Diese Geschichte hat die Besonderheit, Idris zwei Aufstiege und zwei Leben auf der Erde zuzuordnen. Dies knüpft an den Charakter Henochs in der apokalyptischen (wie in den Drei Büchern von Henoch) und kabbalistischen Literatur an. In der jüdischen Tradition (Buch der Jubiläen) ist Henoch der erste Mensch, der Schrift und Wissenschaft erlernt. Die muslimische Tradition wird Idris diese Eigenschaften zuschreiben. Laut Tha'labî bedeutet sein Name, der von da-ra-sa abgeleitet ist, „studieren“. Diese Eigenschaften bedeuten, dass muslimische Traditionen ihn mit dem ersten der drei Hermes vor der Sintflut und dem Ursprung der Konstruktionen der Pyramiden identifizieren.

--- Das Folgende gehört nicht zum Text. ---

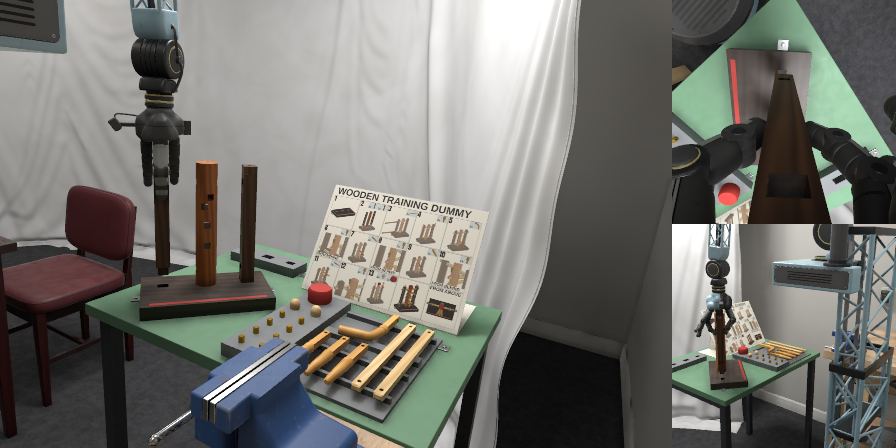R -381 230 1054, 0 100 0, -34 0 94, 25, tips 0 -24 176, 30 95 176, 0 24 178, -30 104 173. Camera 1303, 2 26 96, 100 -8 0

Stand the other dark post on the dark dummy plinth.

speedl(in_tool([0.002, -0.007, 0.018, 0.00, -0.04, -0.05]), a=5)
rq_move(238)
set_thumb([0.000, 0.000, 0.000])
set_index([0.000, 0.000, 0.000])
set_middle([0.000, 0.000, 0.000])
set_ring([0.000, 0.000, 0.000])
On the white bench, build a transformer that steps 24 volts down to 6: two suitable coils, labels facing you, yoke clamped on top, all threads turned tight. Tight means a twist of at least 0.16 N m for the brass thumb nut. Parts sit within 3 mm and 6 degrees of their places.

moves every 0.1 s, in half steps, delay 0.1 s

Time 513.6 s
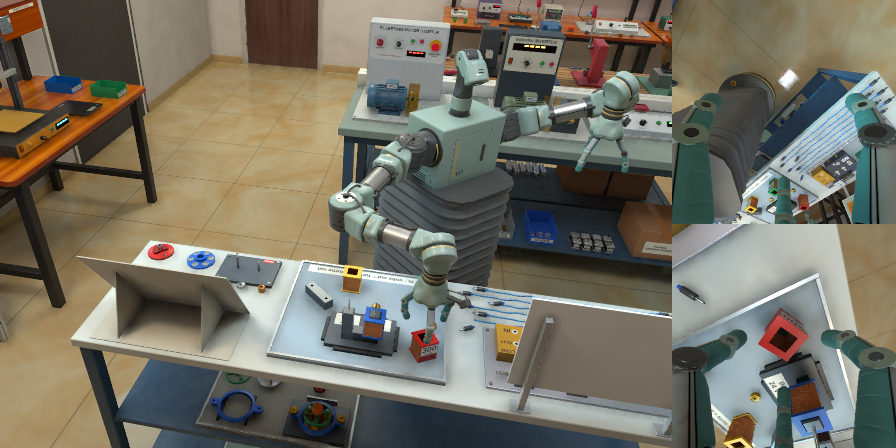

Einige Autoren haben Idris und Elie in Verbindung gebracht. Dies ist zum Beispiel Bukhari, der sich auf die Meinungen von Ibn Abbas und Ibn Arabi verlässt. Letzterer hat eine ganze Lehre über die vier noch lebenden Propheten nach muslimischer Lehre entwickelt, die „vier Säulen, die das Universum tragen und dank denen es besteht“. In dieser Lehre finden sich viele Merkmale, die Henoch in der apokalyptischen und kabbalistischen Literatur zugeschrieben werden. Dabei wird Idris eine wichtige Rolle in der muslimischen hermetischen Literatur spielen. Ibn Arabi beschreibt Idris als den „Propheten der Philosophen“ angesichts der Menge an Wissen, die er mitbringen konnte.
Literatur
- Yoram Erder: The Origin of the Name Idrīs in the Qurʾān: A Study of the Influence of Qumran Literature on Early Islam. In: Journal of Near Eastern Studies, Band 49, Nr. 4, Oktober 1990, S. 339–350.